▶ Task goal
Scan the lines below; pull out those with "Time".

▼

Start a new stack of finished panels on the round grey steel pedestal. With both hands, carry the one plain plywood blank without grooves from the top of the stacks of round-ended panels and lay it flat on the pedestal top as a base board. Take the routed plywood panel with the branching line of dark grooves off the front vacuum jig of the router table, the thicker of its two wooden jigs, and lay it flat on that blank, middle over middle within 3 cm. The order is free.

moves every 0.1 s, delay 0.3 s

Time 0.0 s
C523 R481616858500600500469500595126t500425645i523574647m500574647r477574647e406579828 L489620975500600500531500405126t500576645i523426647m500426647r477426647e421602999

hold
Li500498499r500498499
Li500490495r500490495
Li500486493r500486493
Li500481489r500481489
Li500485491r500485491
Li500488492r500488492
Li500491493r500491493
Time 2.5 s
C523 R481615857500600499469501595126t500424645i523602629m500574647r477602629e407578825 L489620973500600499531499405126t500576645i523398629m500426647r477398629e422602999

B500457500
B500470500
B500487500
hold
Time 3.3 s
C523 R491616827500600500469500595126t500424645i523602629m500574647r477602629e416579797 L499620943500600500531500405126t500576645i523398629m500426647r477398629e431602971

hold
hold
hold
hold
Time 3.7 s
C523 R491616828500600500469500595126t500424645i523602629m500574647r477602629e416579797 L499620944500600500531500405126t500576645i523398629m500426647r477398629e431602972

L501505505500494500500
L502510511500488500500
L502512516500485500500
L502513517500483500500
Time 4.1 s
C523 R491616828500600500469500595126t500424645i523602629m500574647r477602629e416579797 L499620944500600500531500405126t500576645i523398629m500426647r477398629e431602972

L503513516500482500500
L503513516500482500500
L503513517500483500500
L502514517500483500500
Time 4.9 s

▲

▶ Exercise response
Time 0.0 s
Time 2.5 s
Time 3.3 s
Time 3.7 s
Time 4.1 s
Time 4.9 s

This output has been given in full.